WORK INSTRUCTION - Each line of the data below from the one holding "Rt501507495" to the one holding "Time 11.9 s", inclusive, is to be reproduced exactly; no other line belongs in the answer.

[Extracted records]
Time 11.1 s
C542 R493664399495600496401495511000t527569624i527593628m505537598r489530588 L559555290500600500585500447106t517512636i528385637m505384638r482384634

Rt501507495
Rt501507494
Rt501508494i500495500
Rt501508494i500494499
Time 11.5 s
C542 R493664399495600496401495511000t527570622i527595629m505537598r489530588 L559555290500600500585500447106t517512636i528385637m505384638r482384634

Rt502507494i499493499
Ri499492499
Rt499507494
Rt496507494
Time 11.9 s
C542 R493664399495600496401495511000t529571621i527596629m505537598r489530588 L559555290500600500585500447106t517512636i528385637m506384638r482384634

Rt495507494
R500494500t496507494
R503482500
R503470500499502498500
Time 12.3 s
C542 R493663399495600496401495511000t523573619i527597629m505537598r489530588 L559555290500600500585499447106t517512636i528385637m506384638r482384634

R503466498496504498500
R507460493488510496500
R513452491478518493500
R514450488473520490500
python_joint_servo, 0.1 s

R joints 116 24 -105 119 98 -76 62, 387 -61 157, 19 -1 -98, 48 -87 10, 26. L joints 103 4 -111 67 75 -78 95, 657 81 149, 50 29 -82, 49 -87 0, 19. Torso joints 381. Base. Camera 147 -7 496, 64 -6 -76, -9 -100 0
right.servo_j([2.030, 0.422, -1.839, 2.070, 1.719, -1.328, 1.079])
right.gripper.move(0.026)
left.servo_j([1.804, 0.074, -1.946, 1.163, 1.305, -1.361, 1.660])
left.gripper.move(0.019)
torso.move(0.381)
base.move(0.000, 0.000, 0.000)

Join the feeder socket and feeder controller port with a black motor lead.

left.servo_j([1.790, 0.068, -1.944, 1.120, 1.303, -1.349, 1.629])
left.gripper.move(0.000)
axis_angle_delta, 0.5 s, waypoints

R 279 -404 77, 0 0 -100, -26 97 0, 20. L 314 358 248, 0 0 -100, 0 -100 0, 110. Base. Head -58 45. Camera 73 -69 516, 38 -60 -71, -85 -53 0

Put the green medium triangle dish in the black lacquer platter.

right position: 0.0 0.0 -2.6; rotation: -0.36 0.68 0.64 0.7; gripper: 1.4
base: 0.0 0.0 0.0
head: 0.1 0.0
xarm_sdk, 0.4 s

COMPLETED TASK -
Rt501507495
Rt501507494
Rt501508494i500495500
Rt501508494i500494499
Time 11.5 s
C542 R493664399495600496401495511000t527570622i527595629m505537598r489530588 L559555290500600500585500447106t517512636i528385637m505384638r482384634

Rt502507494i499493499
Ri499492499
Rt499507494
Rt496507494
Time 11.9 s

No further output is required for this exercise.